To make the policy of developing and creating new alliances work in the modern day, 'Western' leaders would necessarily have to pay due respects to regional variations. Iraq, having requested airstrikes into its borders against the Daesh, needs further commitment in the form of heavy specialist equipment-along with training in using them more widely-in order to win decisively. Tackling the push factors in the form of the stigmatisation of Muslim populations domestically will also be necessary in curbing the appeal of the terrorist group, as well as initiating a real debate around the role of the Intelligence services on internet security to legitimise possible censorship of harmful material and preventing recruitment practices.
On Ukraine, politicians, particularly in France and the UK, must form a clear stance towards the EU and decide what their desired role in it will be.
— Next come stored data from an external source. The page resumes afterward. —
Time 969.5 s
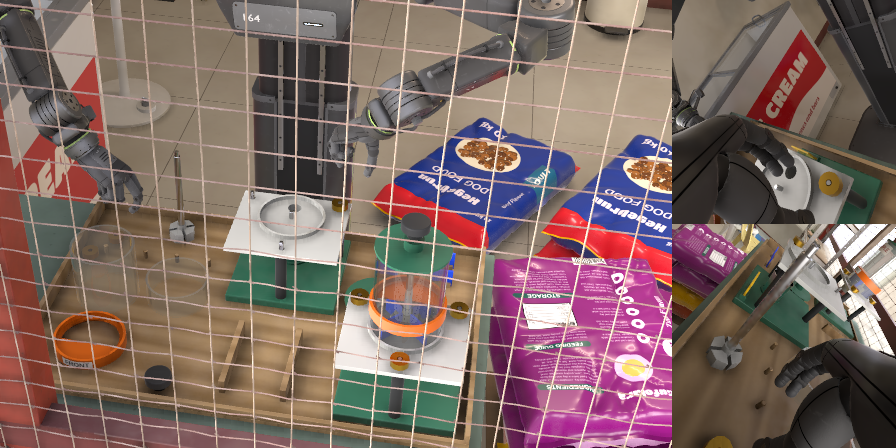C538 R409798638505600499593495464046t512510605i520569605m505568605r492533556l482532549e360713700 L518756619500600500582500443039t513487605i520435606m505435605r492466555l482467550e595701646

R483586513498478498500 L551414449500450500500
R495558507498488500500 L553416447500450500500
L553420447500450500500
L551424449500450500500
Perhaps by taking new steps towards transitioning the Union as having a real common defence priority or even a common policy against Russian expansionism on its doorstep could legitimise any pro-EU leanings.
Thisis a time that a 'Brexit' remains a very real possibility, potentially ripping the Union apart, and thus leaving Europe wide open for further opportunities for Russia to observe what it can achieve with its on-going military modernisation project. Only by consolidating power, using a distinctive hard power to establish a clear defensive front, and supporting Ukraine through financial development funds, providing equipment and training to its servicemen, can Russian expansionism be contained.
China is a new but equally as formidable a threat, perhaps more so on account of it being highly irregular both as a developing country and for its own behaviour internationally. Its intentions are clear; to 'test the water', almost quite literally, and observe how far it may expand into its neighbours. It has seen the Divided West escape with disrespecting national sovereignty over the past decade, and is in prime position to exploit its weakness. The US must conceive of a way of developing the military and industrial potential of China's pro-'Western' neighbours, developed economically or not, in order to contain it, and invest heavily in innovative but untried technologies-the strategy which propelled it to military dominance in the Cold War, leading to the creation of new types of missile, new warships and the famous Stealth Bomber.
Ultimately, there has been a clear recent trend towards the regionalisation of power. Without committing to a revival of previous strategies in a modern context, supporting regional actors fulfil overlapping aims, the Rise of the Rest will continue, and may one day eclipse the power of the new 'Divided West'.